Saturday, September 27, 2014

Canadian Treasure

In Sydney Mines there is a small concrete shack down on Lockman's beach that holds a whole treasure of history. For years in the early days of the nineteenth century there was a influx of people from the Continent of Europe to Canada and the United States. The communication between the two continents was very slow as it took over a week for the fastest liner to cross the Atlantic and air travel was non existent.

Some men had a dream of crossing

the ocean with a cable that would be capable of carrying verbal and coded messages from the European Continent of Europe to Canada. Men of vision decided to manufacturing a cable that would cross the Atlantic and Sydney Mines was to be the Canadian landing site.
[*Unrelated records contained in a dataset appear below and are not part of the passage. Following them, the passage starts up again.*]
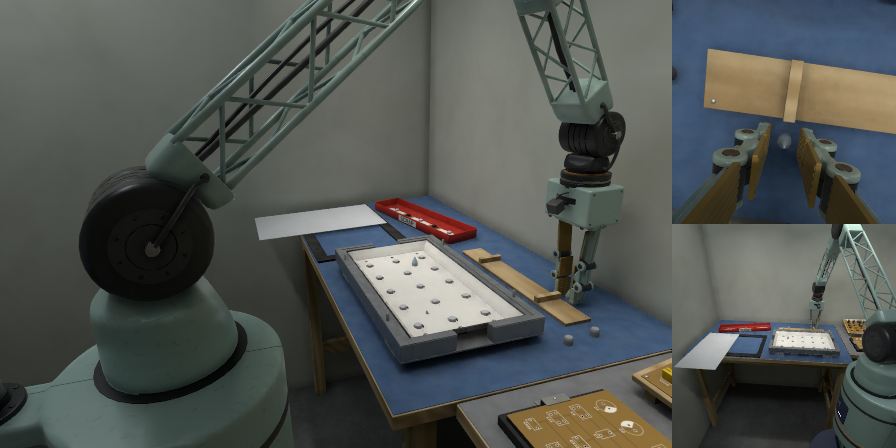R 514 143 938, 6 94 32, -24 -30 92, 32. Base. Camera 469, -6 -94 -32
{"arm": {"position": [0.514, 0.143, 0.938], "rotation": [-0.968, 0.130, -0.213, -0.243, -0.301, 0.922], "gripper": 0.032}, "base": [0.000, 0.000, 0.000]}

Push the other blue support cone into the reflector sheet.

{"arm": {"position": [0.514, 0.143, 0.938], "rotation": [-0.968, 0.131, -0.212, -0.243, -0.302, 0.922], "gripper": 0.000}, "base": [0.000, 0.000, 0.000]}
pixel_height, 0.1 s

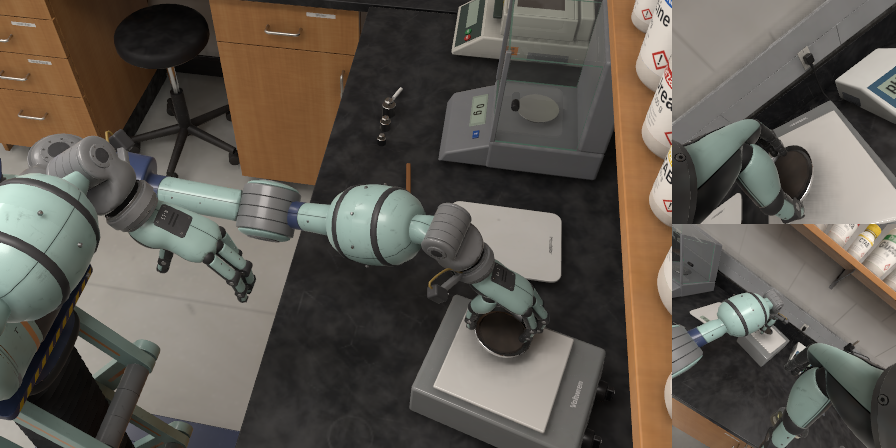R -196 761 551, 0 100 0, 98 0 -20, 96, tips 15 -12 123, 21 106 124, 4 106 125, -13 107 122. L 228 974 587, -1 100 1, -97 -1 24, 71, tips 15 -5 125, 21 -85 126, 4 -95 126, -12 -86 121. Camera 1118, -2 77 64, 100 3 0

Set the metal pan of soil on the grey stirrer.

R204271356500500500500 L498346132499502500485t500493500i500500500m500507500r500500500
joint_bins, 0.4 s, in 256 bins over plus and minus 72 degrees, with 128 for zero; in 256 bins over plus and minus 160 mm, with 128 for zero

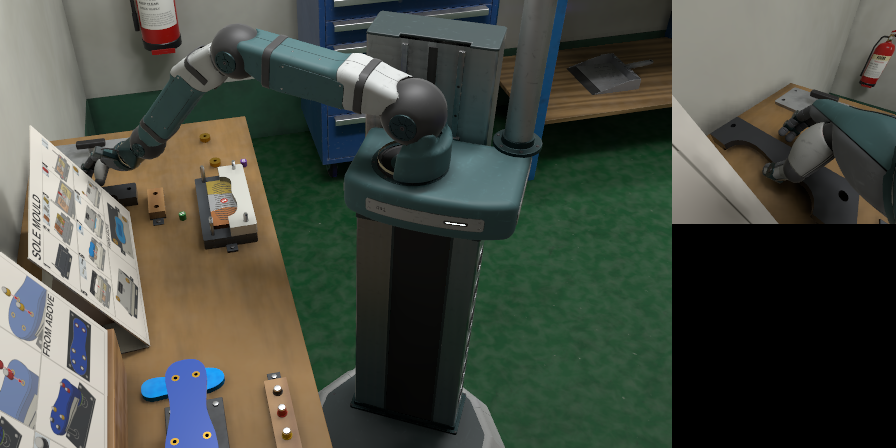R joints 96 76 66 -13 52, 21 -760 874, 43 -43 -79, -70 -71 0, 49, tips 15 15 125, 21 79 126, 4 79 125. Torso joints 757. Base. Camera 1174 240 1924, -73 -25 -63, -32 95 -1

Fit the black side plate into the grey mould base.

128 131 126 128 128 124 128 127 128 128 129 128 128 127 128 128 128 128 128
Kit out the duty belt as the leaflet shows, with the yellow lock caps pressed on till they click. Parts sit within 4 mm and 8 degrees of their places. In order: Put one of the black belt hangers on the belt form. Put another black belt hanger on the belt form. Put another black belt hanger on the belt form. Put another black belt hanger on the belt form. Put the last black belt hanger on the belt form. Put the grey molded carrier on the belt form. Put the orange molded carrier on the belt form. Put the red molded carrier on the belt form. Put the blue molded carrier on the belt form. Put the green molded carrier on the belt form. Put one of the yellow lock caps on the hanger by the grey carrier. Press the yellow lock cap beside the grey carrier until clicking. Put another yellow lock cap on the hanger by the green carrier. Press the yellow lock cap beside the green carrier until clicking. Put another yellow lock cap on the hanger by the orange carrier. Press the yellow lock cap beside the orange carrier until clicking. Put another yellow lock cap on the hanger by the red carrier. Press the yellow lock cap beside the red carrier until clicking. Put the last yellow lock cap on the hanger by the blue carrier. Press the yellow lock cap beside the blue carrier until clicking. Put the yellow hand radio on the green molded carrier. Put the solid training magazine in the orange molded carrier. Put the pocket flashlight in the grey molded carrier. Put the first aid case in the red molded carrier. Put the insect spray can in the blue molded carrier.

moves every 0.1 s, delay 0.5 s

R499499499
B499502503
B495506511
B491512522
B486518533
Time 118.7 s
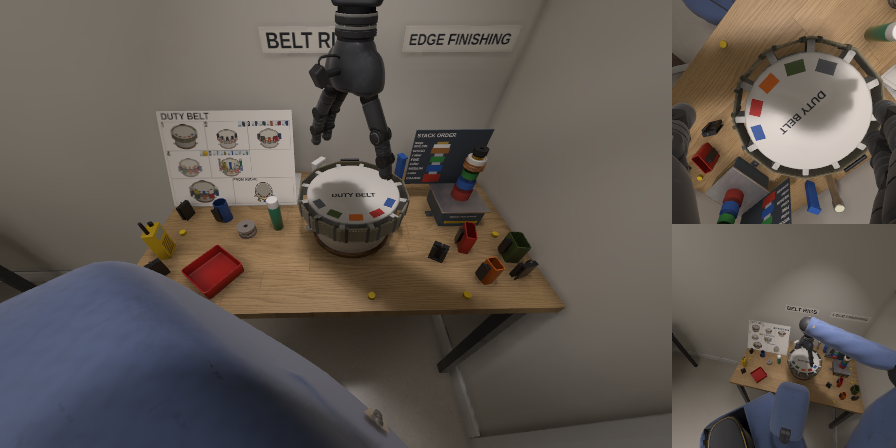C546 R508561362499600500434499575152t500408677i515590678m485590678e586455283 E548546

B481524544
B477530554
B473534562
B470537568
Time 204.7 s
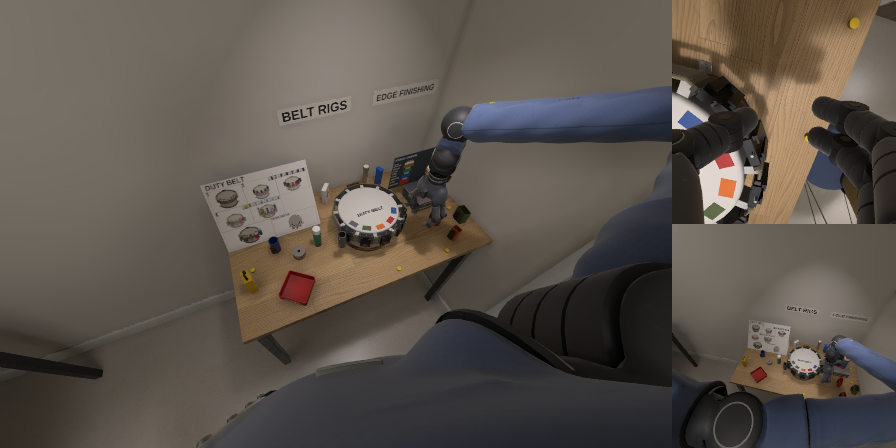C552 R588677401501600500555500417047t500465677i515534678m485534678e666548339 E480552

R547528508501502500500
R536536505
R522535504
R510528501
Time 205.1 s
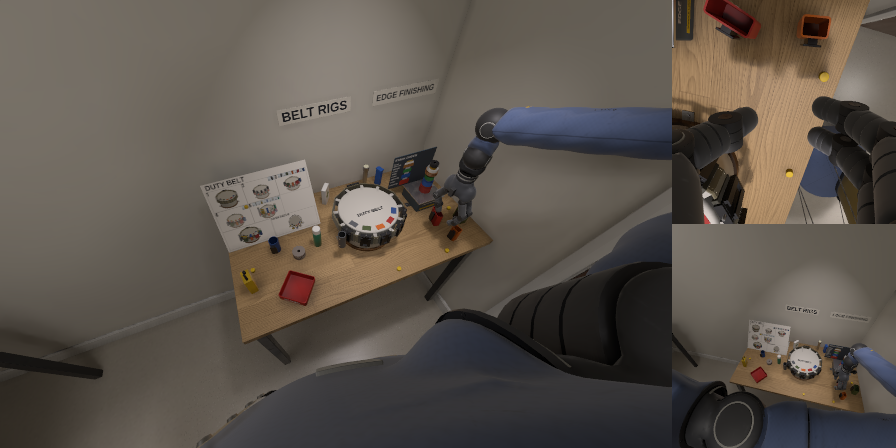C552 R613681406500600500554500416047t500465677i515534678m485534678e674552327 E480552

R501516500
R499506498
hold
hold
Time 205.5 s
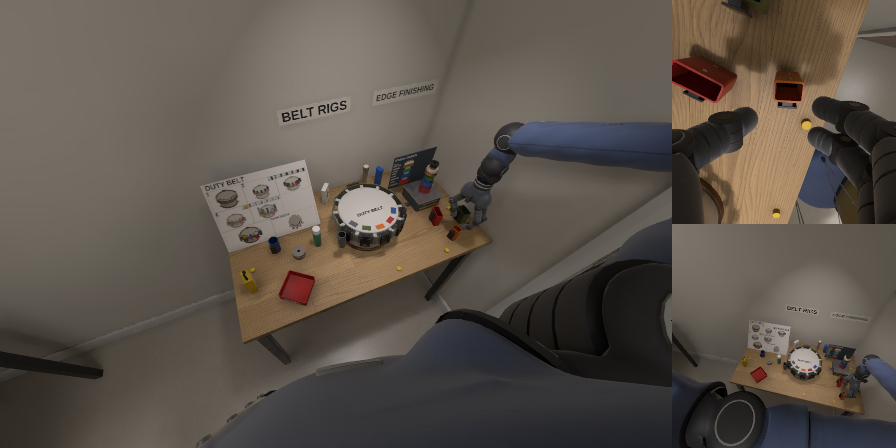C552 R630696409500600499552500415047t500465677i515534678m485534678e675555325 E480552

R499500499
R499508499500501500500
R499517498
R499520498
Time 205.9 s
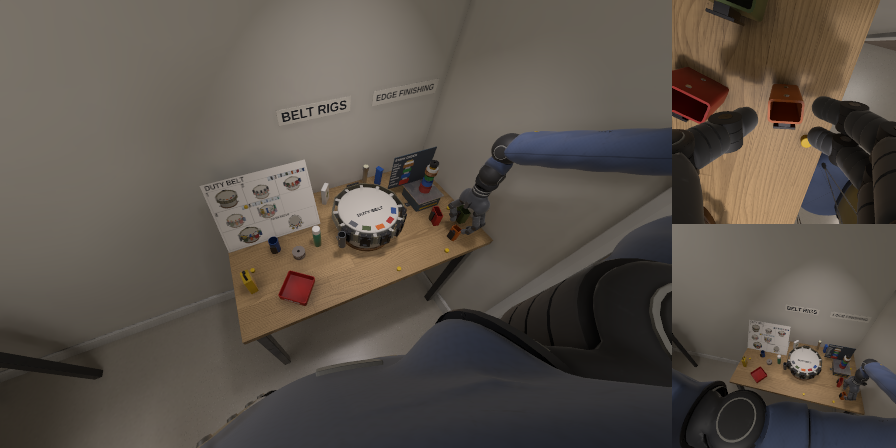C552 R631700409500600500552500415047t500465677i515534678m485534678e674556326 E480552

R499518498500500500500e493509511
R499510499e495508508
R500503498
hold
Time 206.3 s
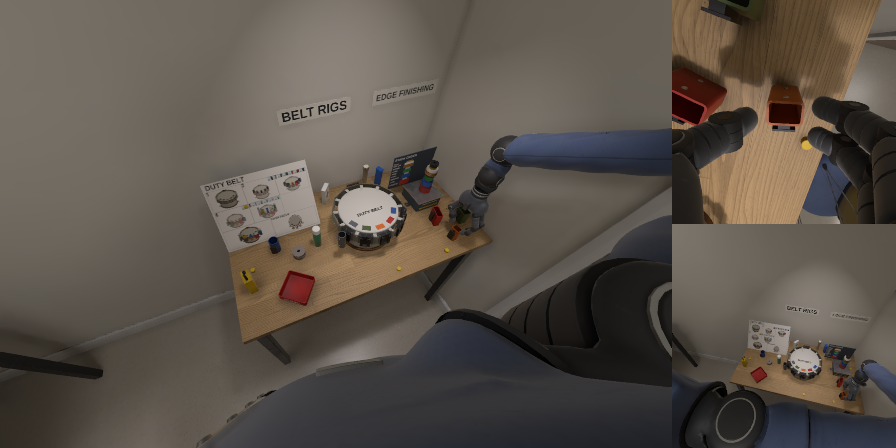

A great ship was built. It was called the Great Eastern and was specifically designed to hold cables of huge length and able to drop the cable in a manner so as to have it safe passage on the ocean floor.The cable was manufactured and the ship built and laying the cable was a huge task with very difficult problems to be overcome as the cable was being laid. There was no mapping of the ocean floor and the mountain ranges were unknown as were the extreme depths.

The men and their ship began the task and succeeded when many said it could not be done. The Great Eastern showed up on the shore of Cape Breton on time and anchored in the mouth of the harbour. A magnificent, standing tall out of the water as it's load had been deposited along the way across the ocean. The last piece of the cable was brought ashore and anchored in a small secure building. This feat was a wonder of the world at the time and shortly after the cable was put into service we had a secure, fast communication cable with Europe.

It caused a revolution in the communication industry but Cape Breton was by-passed as the cable was pushed forward on land to large centers and the landing site was only a shack on the beach. Years later the cable was not used and better ways of communication were ried. As a child I saw the destruction of this historic site and people dug up the huge cable for scrap . There was no thought of making this site a historic place. There is not even a plaque to remember the historic event.

My father and Grandfather lived not one hundred meters from this site and never spoke of the event to me as a child.